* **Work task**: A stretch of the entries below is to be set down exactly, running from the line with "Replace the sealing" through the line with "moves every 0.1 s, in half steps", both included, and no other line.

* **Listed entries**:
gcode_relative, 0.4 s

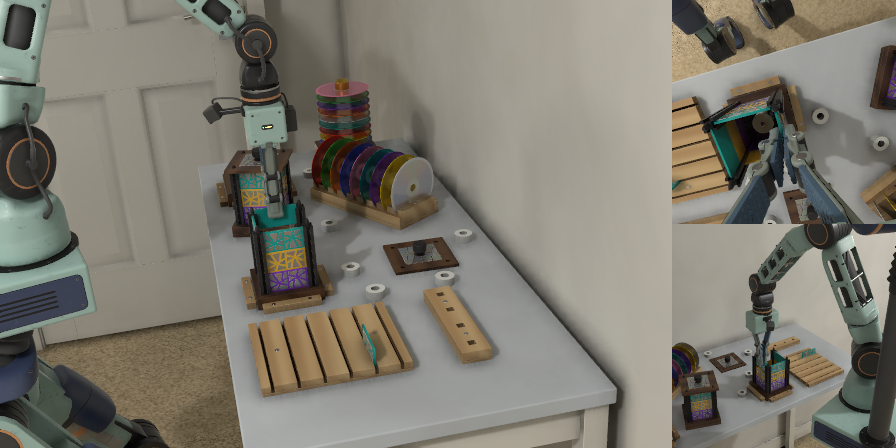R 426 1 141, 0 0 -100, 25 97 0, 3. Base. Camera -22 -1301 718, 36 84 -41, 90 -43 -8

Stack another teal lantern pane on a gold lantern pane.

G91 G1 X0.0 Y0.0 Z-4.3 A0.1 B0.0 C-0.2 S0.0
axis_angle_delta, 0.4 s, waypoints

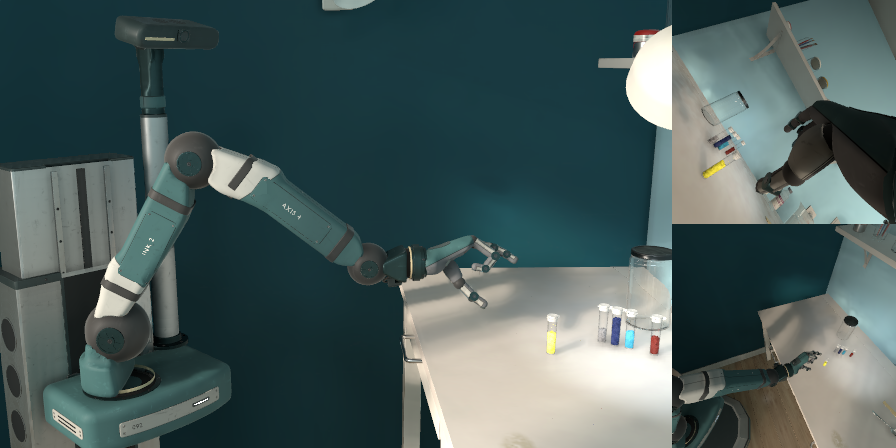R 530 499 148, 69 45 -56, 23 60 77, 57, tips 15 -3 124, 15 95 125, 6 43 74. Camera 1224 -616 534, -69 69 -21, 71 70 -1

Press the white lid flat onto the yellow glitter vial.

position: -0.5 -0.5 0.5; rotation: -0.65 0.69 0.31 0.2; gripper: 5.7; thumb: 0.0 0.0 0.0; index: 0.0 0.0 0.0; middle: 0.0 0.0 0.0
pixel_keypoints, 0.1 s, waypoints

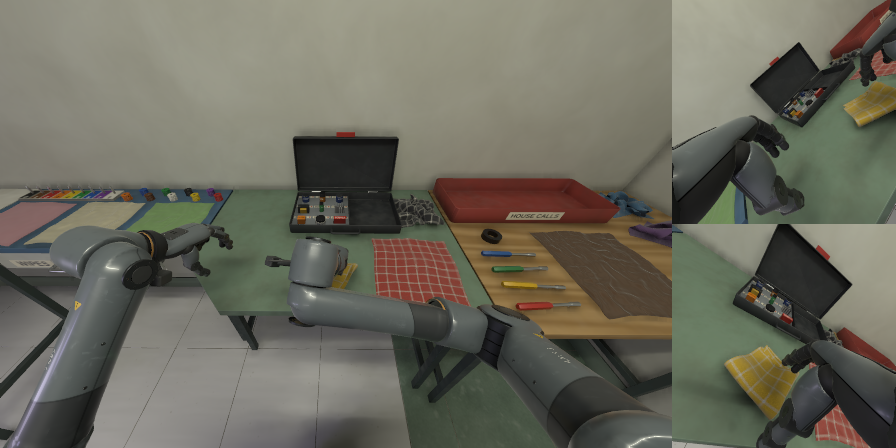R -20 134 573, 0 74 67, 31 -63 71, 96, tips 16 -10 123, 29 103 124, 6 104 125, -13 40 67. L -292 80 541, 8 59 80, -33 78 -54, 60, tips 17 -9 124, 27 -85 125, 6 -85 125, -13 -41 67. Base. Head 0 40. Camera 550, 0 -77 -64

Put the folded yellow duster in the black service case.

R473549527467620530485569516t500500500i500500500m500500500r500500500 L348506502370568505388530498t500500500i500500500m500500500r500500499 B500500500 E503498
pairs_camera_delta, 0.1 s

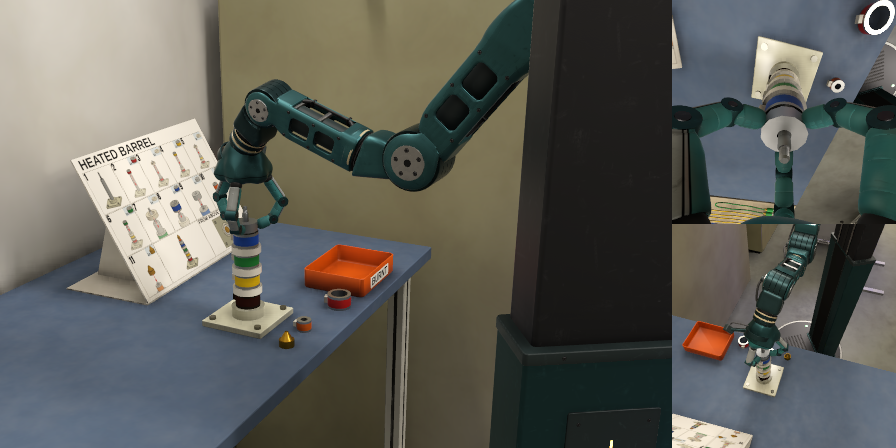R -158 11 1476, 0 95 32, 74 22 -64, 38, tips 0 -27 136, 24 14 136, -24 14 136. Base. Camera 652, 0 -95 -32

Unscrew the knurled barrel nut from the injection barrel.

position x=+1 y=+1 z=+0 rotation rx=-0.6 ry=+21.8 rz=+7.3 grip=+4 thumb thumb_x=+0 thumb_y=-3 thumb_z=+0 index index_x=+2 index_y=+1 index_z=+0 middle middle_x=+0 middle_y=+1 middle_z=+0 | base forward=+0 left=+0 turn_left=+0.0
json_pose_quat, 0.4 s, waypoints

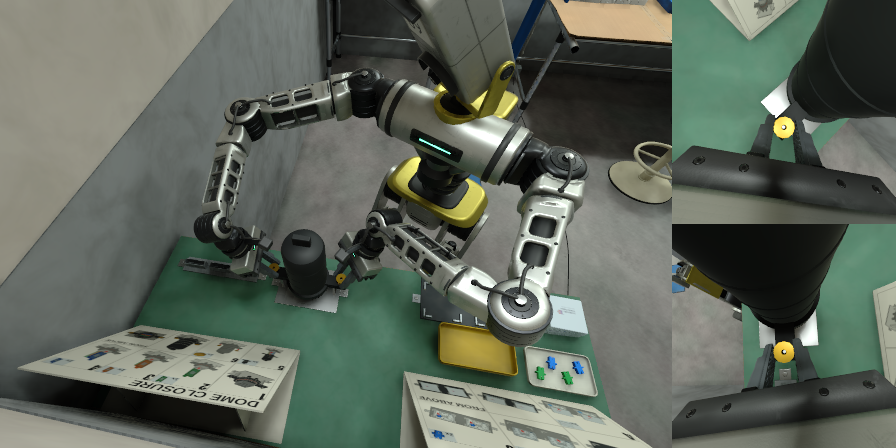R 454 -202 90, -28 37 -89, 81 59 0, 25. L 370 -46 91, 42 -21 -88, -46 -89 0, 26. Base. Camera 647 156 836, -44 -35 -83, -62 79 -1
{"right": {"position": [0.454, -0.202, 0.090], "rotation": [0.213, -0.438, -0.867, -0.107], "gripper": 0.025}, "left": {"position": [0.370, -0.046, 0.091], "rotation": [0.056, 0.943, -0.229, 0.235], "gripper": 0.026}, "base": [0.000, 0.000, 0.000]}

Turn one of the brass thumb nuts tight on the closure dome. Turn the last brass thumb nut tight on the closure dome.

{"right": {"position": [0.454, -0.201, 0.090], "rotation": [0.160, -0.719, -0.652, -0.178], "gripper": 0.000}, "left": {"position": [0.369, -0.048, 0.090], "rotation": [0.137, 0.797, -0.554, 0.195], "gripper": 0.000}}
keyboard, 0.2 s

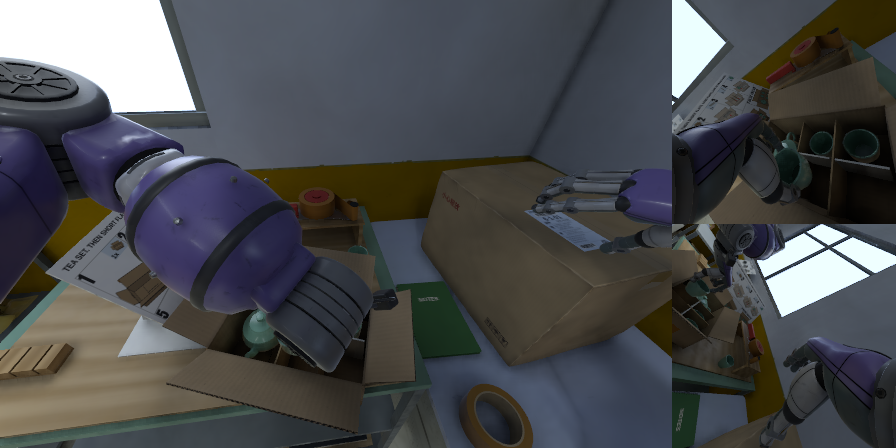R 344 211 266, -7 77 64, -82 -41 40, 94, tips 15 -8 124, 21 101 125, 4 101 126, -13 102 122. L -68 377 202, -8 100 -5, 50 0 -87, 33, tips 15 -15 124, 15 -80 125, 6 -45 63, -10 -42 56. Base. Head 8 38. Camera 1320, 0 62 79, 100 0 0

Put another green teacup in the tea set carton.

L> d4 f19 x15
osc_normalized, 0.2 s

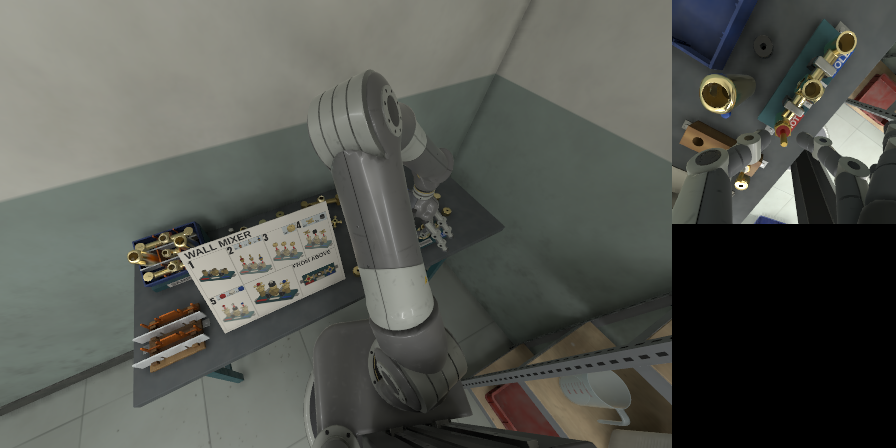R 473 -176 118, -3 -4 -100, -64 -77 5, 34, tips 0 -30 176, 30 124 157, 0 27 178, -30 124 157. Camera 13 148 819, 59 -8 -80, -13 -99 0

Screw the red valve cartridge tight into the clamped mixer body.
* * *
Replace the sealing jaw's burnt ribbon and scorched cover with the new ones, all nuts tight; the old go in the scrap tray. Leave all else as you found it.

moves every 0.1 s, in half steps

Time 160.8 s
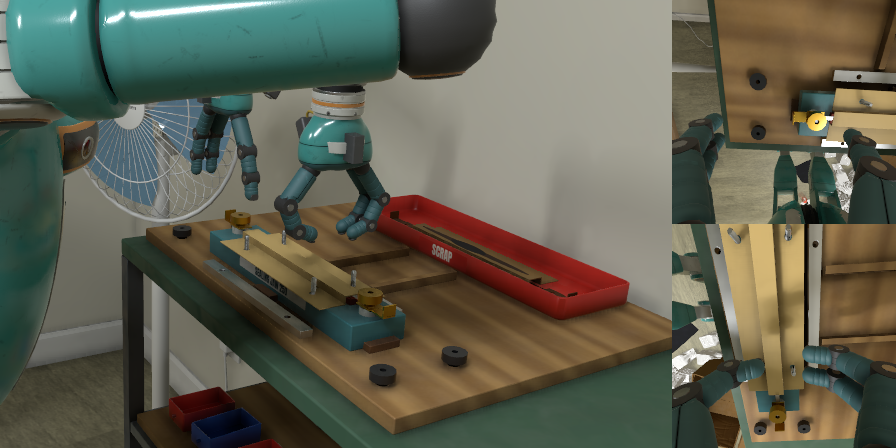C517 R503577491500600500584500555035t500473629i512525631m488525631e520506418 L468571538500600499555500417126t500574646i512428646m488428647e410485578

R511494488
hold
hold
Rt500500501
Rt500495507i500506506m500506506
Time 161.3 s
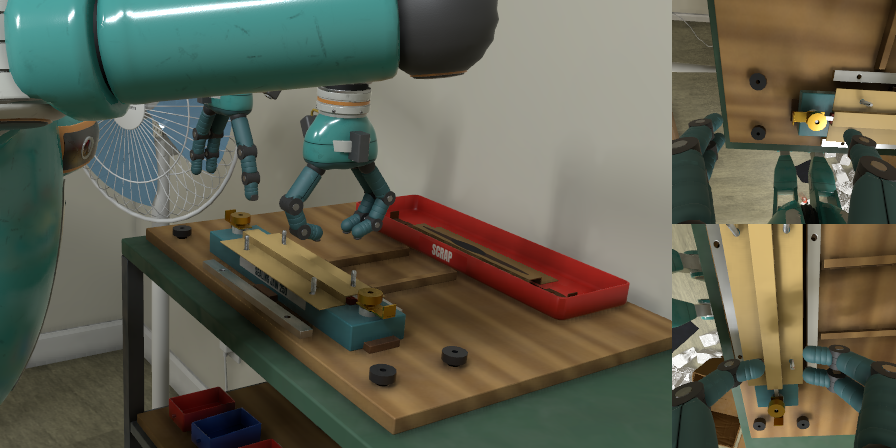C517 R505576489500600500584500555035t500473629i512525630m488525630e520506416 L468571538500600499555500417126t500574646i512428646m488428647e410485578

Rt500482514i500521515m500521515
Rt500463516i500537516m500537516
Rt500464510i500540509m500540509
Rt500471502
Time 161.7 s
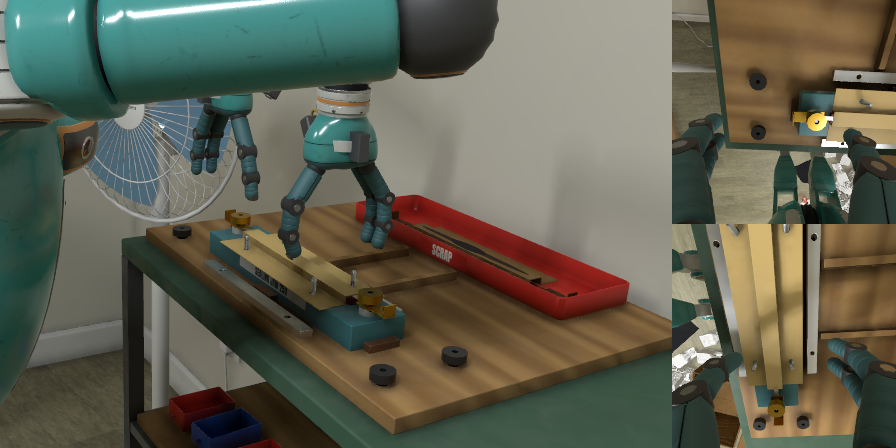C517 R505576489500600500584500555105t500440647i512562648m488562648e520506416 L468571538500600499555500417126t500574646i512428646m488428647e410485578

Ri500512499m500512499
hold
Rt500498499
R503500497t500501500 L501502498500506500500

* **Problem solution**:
Replace the sealing jaw's burnt ribbon and scorched cover with the new ones, all nuts tight; the old go in the scrap tray. Leave all else as you found it.

moves every 0.1 s, in half steps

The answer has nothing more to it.